After the “Just a Friend” craze, Biz released I Need a Haircut in 1991. This LP wasn’t as successful as Biz’s preceding two, but it became notorious in rap history for the track “Alone Again,” which sampled the treacly dad-rock favorite “Alone Again (Naturally)” by Gilbert O’Sullivan without permission (though, as Oliver Wang wrote in 2013, Biz and his label did try to clear the sample with O’Sullivan, only to be turned down; the trouble came when they released the song anyway). The year Haircut came out, O’Sullivan sued Biz in a landmark lawsuit that would forever shift the landscape of hip-hop: The judge ruled in favor of O’Sullivan, barring Cold Chillin’ Records from selling either “Alone Again” or Haircut and referring the alleged sample theft to criminal court (which was dropped). As I wrote back in 2019, that case, along with rock band the Turtles’ sample-based suit against Biz’s oddball contemporaries De La Soul, chilled the future of sample-heavy hip-hop, moving away from the cut-and-paste audio collages of groups like Public Enemy and toward more careful, minimized aesthetics. The ruling also, just as troublingly, prevented myriad other songs from ever being officially released. To this day, you can’t listen to much of either De La Soul or Biz Markie’s early catalogs on streaming services, putting many of their classics out of reach in a Spotify-dominated music economy. De La Soul has tried time and again over the decades to ensure fairer terms for the digital release of their music, including by appearing on the cartoon Teen Titans Go! just earlier this year; Biz would cheekily release an album titled All Samples Cleared! in 1993, but he rarely made other similarly public efforts to get his older albums on digital platforms. (You can shell out nearly $200 to get a vinyl pressing of The Biz Never Sleeps from Amazon, however.)

Following the lawsuit, Biz would never again reach the highs of his late-’80s Juice Crew times. But he would remain in the public consciousness, not just due to repeated plays of “Just a Friend,” but also from establishing a personalized pop culture presence based on the same silly mindset that characterized tracks like “Albee Square Mall.” He appeared in various movies and TV shows as exaggerated versions of himself, most famously in Men in Black II as a beatboxing alien; he would continue to work with rappers like the Beastie Boys and Will Smith, along with artists like Kesha and the Avalanches. Meanwhile, everyone from the Rolling Stones to 50 Cent would sample his best tracks or directly shout him out, ensuring a distinctive sonic footprint throughout your favorite songs—no matter where you heard him, you recognized him as nobody but the Biz. Even the next generation of kids would get to know him, as he appeared on shows like Yo Gabba Gabba! and SpongeBob SquarePants while joining a Schoolhouse Rock! covers compilation.
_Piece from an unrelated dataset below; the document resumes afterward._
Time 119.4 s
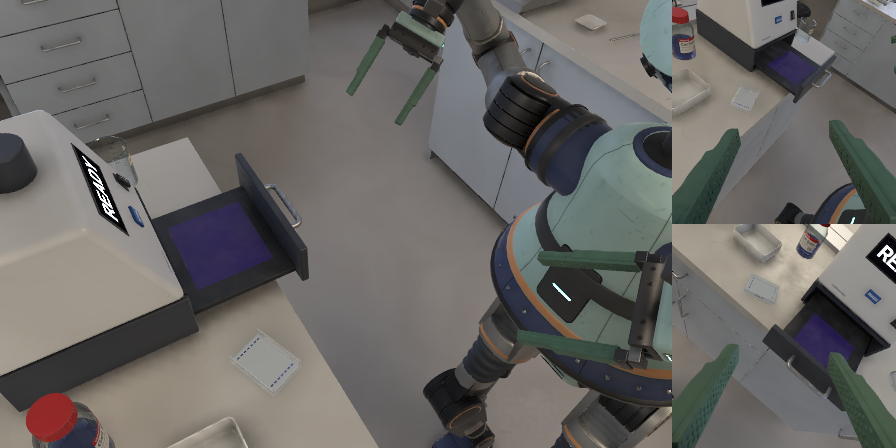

The most important thing about the Biz, far from just his hits, his legal troubles, his commercial gigs, is this: He was an entirely different kind of rapper, a unique and versatile presence we’re not likely to see again, an icon of a long-bygone age. Not many other old-school rappers could pull off his act of both ribald eccentricity and wide-ranging vocal and musical skill that he could take to any medium. Biz became one of the guys who could appear everywhere and nowhere, as the (sighs) “Just a Friend” guy, or the weird beatboxing dude in all your favorite movies and shows, or the established rapper who worked with countless legends. He was strange and hilarious and all the cooler for it, comfortable in his identity as the “clown prince of hip-hop,” assured in his skills, and bold in how he approached both his music and those who would dare snipe at him, whether it was old bullies who caught the vapors or unoriginals like Gilbert O’Sullivan. There was nobody like the Biz, whom nobody could beat; it’s high time we took the moment and the time to fully take stock of all the wonders he crafted.

Like he said to the Washington Post Magazine just two years ago: “The weirdest thing about my fame is that when I’m thinking that it’s almost over it just sparks back up. … They’re not letting me die. The public, the fans, they like me around.”